La grande majorité des communications sont de haut niveau et apportent leur pierre à l’édifice historiographique. On ne peut citer toutes les communications. Plusieurs montrent la proximité entre le luxe et l’État, la création par exemple d’une production de luxe par le pouvoir pour revendiquer une position internationale, comme à Trieste au XVIIIe siècle (Daniele Andreozzi). D’autres mettent en valeur le savoir-faire suisse en matière d’horlogerie et d’automates, ou de stratégies d’exportation et apportent une utile contribution à une histoire horlogère jusqu’alors très centrée sur les aspects techniques et sur les marques (Marie-Agnès Dequidt, Sandrine Girardier). D’autres traitent de la diffusion socialement large de produits rares et coûteux, au travers « d’avatars », d’imitation bon marché, comme dans le cas du vinaigre balsamique de Modène (Alberto Grandi et Stefano Magagnoli) : une tentation permanente des marques de luxe d’aujourd’hui en constant ajustement entre « démocratisation » du luxe, élargissement des ventes par des produits meilleur marché au détriment de leur réputation et recentrage en réaffirmant leur vocation élitiste. D’autres enfin apportent matière à une réflexion sur l’utilisation de matières premières de « moindre » valeur ou de rebuts que l’on considère habituellement comme la cause d’une inévitable « baisse » de qualité permettant un élargissement social de la clientèle des produits de luxe : Frank Dellion montre que l’utilisation d’un déchet, la schappe de la soie, est à l’origine d’innovations de produits, de modifications de la matière du tissu qui peut profiter à des effets de mode.
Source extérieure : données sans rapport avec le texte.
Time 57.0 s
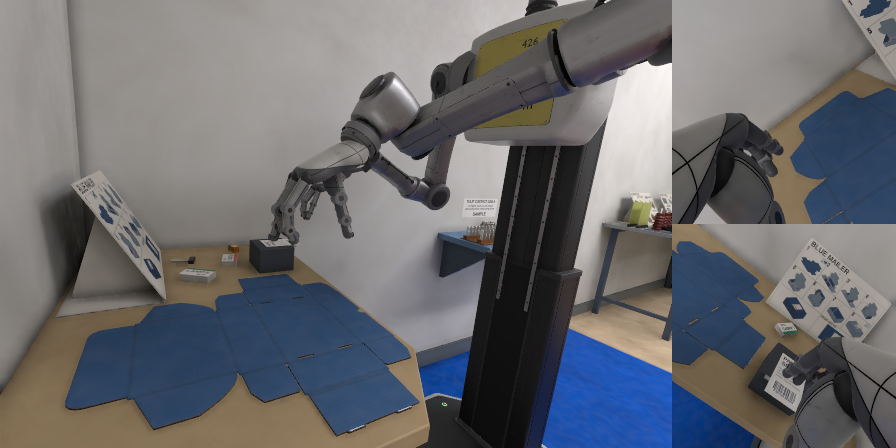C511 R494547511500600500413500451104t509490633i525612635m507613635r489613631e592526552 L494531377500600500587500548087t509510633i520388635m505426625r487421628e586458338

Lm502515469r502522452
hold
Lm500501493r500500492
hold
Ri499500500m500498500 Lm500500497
On sait bien que la multiplication des tissus mélangés dans la première moitié du XIXe siècle visait moins une baisse des prix des tissus que des stratégies de mode fondées sur toutes les innovations de matière qu’elle permettait, conjuguée avec les effets obtenus par les changements d’armure et de finitions.

Outre la réelle valeur ajoutée au niveau de la réflexion qu’apportent les deux textes liminaires, l’ouvrage met donc à disposition des lecteurs une importante masse d’informations sur l’histoire du luxe. Il concerne non seulement les historiens mais aussi plus largement tous ceux qui s’intéressent aux industries actuelles du luxe et à la fonction du luxe dans les sociétés contemporaines.